On modeling NP-Complete problems as polynomial-sized linear programs: Escaping/Side-stepping the "barriers"
Moustapha Diaby, Mark Karwan, Lei Sun
TL;DR
This paper clarifies that the nonexistence of a polynomial-sized extended formulation for the $TSP$ polytope does not preclude solving the $TSP$ with a polynomial-sized linear program. By exploiting a linear assignment problem (LAP) perspective via the $TSP$ Assignment Graph (TSPAG) and introducing auxiliary variables to encode tour costs, the authors show that an EF of the LAP polytope can enable a polynomial-sized LP to solve the $TSP$ without requiring the traditional travel-leg variables or a projection to the $TSP$ polytope.
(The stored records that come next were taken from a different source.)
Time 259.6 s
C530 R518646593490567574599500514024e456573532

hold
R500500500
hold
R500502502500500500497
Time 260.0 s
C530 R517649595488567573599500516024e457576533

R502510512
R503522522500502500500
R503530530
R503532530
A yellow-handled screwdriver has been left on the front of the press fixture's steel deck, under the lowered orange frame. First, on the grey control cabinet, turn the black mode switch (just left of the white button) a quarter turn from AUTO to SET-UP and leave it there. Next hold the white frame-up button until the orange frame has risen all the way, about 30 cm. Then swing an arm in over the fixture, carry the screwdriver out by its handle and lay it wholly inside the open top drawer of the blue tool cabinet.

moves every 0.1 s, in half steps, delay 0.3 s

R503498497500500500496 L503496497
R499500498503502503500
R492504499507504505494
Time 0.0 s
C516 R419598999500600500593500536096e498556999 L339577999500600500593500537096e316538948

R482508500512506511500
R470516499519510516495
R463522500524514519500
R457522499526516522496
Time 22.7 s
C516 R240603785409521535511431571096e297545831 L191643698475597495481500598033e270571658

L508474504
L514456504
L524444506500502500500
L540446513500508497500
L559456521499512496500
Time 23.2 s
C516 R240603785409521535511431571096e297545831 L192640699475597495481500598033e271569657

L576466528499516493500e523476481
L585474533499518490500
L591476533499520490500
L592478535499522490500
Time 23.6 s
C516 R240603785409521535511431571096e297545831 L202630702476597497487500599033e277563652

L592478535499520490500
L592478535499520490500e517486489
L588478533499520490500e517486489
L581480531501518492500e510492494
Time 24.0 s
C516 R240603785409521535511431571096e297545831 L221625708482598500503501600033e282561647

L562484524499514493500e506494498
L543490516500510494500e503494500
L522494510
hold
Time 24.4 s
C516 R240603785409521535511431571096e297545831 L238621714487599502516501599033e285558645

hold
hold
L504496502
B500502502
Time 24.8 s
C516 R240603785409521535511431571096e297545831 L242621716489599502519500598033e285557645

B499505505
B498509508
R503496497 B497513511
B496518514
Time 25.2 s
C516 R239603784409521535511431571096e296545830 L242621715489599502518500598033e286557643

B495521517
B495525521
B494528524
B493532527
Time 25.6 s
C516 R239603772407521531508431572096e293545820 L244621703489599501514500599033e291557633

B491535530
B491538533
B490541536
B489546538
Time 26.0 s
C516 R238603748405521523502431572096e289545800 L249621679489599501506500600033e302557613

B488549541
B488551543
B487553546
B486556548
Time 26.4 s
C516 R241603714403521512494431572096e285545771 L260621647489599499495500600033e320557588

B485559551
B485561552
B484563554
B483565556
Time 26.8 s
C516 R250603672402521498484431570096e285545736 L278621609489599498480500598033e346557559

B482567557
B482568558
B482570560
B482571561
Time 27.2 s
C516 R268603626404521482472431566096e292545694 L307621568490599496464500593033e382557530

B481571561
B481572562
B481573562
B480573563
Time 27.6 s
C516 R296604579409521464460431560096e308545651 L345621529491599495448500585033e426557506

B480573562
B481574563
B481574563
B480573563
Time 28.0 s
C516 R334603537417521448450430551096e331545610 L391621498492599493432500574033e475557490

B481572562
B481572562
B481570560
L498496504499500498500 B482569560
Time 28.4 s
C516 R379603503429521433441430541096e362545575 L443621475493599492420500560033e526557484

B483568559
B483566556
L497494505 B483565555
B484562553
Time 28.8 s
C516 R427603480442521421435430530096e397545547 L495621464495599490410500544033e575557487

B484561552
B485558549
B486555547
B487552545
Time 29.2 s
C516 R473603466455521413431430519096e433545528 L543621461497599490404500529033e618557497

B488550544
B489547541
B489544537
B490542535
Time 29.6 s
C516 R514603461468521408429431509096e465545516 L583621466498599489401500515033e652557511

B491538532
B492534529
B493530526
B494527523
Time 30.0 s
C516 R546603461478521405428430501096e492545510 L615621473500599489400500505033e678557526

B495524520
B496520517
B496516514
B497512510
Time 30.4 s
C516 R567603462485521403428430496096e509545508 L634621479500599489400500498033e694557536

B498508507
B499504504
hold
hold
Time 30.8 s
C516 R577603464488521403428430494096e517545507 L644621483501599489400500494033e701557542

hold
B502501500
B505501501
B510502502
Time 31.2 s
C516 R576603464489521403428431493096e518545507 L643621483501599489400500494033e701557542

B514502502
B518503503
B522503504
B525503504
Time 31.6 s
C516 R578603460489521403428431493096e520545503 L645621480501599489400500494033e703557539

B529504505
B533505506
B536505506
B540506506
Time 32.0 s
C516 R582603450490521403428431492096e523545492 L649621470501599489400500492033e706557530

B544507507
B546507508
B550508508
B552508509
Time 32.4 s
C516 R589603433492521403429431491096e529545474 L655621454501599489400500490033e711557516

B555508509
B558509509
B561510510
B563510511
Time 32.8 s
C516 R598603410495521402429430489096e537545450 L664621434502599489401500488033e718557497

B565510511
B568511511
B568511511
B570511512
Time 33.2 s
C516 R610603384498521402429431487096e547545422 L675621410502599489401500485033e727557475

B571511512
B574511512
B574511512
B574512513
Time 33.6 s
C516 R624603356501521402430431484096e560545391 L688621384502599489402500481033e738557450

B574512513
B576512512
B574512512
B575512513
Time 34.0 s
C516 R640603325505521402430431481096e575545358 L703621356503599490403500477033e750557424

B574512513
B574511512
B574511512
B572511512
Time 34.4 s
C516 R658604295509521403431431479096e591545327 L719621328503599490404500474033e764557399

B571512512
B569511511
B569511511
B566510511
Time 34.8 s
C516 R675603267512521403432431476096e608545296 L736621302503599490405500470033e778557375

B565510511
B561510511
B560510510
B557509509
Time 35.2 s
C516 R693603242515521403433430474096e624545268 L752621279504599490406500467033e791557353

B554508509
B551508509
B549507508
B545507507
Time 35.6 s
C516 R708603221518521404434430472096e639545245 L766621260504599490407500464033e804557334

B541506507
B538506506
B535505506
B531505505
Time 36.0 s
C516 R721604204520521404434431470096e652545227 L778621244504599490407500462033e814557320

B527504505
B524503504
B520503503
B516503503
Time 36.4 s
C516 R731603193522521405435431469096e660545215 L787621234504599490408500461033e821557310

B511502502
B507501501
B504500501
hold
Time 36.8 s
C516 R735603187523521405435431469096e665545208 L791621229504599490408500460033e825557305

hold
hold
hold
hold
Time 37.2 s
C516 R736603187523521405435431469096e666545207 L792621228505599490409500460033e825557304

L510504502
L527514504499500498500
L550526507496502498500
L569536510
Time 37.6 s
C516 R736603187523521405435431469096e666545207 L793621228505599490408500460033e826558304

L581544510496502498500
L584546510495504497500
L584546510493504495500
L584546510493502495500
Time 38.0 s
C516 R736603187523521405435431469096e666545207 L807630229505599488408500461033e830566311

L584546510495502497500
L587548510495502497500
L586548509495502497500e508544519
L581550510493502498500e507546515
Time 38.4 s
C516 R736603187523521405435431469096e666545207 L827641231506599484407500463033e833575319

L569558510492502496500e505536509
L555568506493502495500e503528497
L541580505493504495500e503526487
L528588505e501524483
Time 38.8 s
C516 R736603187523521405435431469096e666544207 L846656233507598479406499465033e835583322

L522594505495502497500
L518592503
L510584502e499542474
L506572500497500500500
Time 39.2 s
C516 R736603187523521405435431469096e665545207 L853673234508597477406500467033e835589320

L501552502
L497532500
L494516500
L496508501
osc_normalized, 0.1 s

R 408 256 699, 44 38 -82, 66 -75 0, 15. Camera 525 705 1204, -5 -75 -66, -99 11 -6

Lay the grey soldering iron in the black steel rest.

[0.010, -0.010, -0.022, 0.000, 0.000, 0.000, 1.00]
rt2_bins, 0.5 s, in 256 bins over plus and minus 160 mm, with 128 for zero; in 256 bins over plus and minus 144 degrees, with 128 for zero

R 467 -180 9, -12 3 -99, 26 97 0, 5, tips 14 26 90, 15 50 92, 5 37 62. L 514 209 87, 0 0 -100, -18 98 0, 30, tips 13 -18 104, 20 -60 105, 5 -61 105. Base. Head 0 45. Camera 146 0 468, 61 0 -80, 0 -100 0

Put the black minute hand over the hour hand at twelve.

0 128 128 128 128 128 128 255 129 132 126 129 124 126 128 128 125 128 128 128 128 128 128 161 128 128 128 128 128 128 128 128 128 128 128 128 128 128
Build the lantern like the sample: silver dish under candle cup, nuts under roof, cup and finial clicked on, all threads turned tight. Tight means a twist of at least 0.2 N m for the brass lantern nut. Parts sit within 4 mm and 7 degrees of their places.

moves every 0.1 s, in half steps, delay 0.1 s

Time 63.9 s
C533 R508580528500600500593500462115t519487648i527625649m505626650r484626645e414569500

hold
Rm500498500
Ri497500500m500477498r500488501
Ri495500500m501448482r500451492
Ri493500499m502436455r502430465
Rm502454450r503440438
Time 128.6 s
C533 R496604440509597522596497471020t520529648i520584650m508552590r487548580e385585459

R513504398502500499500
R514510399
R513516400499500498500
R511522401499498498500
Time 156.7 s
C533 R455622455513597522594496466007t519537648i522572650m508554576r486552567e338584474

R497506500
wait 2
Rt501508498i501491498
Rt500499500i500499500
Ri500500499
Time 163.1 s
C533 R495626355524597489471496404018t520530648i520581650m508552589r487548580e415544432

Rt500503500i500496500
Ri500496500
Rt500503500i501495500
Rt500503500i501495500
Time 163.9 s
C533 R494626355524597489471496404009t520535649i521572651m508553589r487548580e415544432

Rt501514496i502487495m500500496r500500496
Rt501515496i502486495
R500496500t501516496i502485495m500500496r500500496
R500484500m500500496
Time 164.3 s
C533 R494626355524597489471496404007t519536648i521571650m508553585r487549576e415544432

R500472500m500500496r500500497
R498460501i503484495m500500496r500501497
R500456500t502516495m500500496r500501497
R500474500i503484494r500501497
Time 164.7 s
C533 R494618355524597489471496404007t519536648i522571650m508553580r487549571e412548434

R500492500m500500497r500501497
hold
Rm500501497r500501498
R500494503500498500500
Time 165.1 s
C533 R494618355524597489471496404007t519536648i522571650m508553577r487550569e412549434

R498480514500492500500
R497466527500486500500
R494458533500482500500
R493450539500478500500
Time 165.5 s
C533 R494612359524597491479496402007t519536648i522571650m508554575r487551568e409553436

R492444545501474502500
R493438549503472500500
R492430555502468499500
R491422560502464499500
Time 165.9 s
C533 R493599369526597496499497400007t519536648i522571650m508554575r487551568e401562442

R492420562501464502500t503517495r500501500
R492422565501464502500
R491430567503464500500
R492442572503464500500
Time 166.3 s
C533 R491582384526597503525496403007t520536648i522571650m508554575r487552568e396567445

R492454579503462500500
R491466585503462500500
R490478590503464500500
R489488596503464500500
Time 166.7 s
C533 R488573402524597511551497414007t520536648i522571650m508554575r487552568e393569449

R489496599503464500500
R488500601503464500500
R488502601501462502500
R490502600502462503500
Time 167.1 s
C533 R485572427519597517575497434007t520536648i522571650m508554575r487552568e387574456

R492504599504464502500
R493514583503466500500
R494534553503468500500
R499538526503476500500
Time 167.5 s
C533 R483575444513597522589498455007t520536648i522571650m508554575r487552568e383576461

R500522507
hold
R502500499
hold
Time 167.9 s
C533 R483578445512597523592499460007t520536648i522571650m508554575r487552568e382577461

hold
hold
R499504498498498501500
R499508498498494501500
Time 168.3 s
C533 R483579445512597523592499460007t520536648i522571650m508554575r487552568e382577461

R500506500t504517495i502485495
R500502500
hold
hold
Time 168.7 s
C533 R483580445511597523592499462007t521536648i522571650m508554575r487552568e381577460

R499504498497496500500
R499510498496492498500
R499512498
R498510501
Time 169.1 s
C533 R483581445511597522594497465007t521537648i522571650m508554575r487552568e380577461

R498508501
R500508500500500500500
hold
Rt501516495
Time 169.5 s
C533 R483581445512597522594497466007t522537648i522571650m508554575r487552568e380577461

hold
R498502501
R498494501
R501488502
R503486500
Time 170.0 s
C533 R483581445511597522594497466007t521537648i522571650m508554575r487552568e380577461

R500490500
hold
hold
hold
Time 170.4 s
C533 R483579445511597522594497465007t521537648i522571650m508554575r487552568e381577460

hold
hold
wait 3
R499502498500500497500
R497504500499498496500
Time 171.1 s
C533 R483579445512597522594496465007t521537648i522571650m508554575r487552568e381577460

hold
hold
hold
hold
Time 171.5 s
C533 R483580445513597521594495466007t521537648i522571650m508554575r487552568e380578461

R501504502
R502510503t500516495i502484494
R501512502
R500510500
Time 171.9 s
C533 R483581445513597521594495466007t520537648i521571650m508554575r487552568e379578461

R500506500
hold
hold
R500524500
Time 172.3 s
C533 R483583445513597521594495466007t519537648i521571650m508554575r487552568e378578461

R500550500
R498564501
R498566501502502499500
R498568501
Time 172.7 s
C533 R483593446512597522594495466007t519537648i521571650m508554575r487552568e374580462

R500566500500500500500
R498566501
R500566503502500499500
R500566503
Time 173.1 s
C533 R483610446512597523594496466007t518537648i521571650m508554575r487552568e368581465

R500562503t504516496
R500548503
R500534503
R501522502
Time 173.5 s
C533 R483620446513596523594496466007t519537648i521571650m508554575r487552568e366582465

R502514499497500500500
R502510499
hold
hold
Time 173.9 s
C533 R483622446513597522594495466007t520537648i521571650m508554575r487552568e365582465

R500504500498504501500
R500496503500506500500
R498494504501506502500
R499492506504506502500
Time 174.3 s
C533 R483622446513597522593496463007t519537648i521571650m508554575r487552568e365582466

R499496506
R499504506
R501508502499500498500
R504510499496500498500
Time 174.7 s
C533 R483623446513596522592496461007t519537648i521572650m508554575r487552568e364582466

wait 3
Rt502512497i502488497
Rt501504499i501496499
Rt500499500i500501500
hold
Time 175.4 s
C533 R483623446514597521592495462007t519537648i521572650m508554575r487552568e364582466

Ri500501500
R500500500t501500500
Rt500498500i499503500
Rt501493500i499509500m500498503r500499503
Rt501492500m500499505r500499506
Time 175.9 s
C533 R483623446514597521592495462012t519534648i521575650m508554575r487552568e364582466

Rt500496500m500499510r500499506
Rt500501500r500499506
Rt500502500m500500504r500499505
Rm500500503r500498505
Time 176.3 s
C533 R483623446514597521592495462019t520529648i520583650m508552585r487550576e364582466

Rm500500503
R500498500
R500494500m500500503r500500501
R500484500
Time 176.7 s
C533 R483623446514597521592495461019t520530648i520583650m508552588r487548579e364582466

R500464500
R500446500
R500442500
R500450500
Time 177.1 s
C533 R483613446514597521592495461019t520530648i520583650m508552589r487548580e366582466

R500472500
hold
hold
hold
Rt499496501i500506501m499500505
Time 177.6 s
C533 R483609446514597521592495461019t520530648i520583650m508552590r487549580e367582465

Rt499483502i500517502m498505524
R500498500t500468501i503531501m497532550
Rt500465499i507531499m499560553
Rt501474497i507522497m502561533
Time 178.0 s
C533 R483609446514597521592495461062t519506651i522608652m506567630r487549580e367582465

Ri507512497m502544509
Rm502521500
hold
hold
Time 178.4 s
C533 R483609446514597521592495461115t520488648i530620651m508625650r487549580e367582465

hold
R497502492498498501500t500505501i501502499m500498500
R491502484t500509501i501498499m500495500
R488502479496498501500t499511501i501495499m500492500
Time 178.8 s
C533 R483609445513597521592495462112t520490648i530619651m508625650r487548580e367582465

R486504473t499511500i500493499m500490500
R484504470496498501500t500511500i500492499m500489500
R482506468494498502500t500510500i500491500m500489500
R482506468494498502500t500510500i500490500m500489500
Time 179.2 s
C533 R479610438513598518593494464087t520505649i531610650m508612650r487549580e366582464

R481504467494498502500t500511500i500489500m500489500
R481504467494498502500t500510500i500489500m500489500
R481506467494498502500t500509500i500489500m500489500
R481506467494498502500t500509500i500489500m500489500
They provide a motivating example with a specific EF of the LAP and develop general theorems indicating that, under suitable cost attachments, LPs over EF-extensions of $\\\mathcal{A}_{n}$ can correctly recover the optimal $TSP$ tour. The results imply that escaping the barriers relies on cost modeling via LAP-based extensions rather than relying on projections to $\\\mathcal{P}_{n}$, with potential applicability to other NP-Complete problems modeled as LAP variants.
Abstract
In view of the extended formulations (EFs) developments (e.g. "Fiorini, S., S. Massar, S. Pokutta, H.R. Tiwary, and R. de Wolf [2015]. Exponential Lower Bounds for Polytopes in Combinatorial Optimization. Journal of the ACM 62:2"), we focus in this paper on the question of whether it is possible to model an NP-Complete problem as a polynomial-sized linear program. For the sake of simplicity of exposition, the discussions are focused on the TSP. We show that a finding that there exists no polynomial-sized extended formulation of "the TSP polytope" does not (necessarily) imply that it is "impossible" for a polynomial-sized linear program to solve the TSP optimization problem. We show that under appropriate conditions the TSP optimization problem can be solved without recourse to the traditional city-to-city ("travel leg") variables, thereby side-stepping/"escaping from" "the TSP polytope" and hence, the barriers. Some illustrative examples are discussed.